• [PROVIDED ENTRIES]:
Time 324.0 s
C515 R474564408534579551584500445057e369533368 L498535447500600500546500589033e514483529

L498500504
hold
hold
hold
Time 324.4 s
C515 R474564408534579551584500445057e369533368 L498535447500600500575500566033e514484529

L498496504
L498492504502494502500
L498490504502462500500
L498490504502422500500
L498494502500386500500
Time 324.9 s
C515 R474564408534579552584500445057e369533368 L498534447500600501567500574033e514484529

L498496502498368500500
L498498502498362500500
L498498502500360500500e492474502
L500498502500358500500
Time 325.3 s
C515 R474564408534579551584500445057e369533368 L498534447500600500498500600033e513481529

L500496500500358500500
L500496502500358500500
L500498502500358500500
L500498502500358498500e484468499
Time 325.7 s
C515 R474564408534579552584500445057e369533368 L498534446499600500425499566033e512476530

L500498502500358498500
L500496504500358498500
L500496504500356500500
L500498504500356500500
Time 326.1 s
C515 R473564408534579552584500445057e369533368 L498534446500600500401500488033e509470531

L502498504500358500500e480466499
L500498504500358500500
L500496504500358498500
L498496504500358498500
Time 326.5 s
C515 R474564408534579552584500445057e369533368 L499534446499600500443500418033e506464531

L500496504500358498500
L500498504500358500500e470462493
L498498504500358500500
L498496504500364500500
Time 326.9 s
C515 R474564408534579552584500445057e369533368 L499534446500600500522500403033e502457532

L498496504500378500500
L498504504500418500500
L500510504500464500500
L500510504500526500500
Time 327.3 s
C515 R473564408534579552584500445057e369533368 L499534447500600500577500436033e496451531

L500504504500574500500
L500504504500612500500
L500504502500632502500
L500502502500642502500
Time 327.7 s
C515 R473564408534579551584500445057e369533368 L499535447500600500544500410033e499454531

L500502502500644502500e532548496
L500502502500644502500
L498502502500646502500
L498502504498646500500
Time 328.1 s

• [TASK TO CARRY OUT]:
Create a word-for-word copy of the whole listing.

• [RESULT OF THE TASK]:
Time 324.0 s
C515 R474564408534579551584500445057e369533368 L498535447500600500546500589033e514483529

L498500504
hold
hold
hold
Time 324.4 s
C515 R474564408534579551584500445057e369533368 L498535447500600500575500566033e514484529

L498496504
L498492504502494502500
L498490504502462500500
L498490504502422500500
L498494502500386500500
Time 324.9 s
C515 R474564408534579552584500445057e369533368 L498534447500600501567500574033e514484529

L498496502498368500500
L498498502498362500500
L498498502500360500500e492474502
L500498502500358500500
Time 325.3 s
C515 R474564408534579551584500445057e369533368 L498534447500600500498500600033e513481529

L500496500500358500500
L500496502500358500500
L500498502500358500500
L500498502500358498500e484468499
Time 325.7 s
C515 R474564408534579552584500445057e369533368 L498534446499600500425499566033e512476530

L500498502500358498500
L500496504500358498500
L500496504500356500500
L500498504500356500500
Time 326.1 s
C515 R473564408534579552584500445057e369533368 L498534446500600500401500488033e509470531

L502498504500358500500e480466499
L500498504500358500500
L500496504500358498500
L498496504500358498500
Time 326.5 s
C515 R474564408534579552584500445057e369533368 L499534446499600500443500418033e506464531

L500496504500358498500
L500498504500358500500e470462493
L498498504500358500500
L498496504500364500500
Time 326.9 s
C515 R474564408534579552584500445057e369533368 L499534446500600500522500403033e502457532

L498496504500378500500
L498504504500418500500
L500510504500464500500
L500510504500526500500
Time 327.3 s
C515 R473564408534579552584500445057e369533368 L499534447500600500577500436033e496451531

L500504504500574500500
L500504504500612500500
L500504502500632502500
L500502502500642502500
Time 327.7 s
C515 R473564408534579551584500445057e369533368 L499535447500600500544500410033e499454531

L500502502500644502500e532548496
L500502502500644502500
L498502502500646502500
L498502504498646500500
Time 328.1 s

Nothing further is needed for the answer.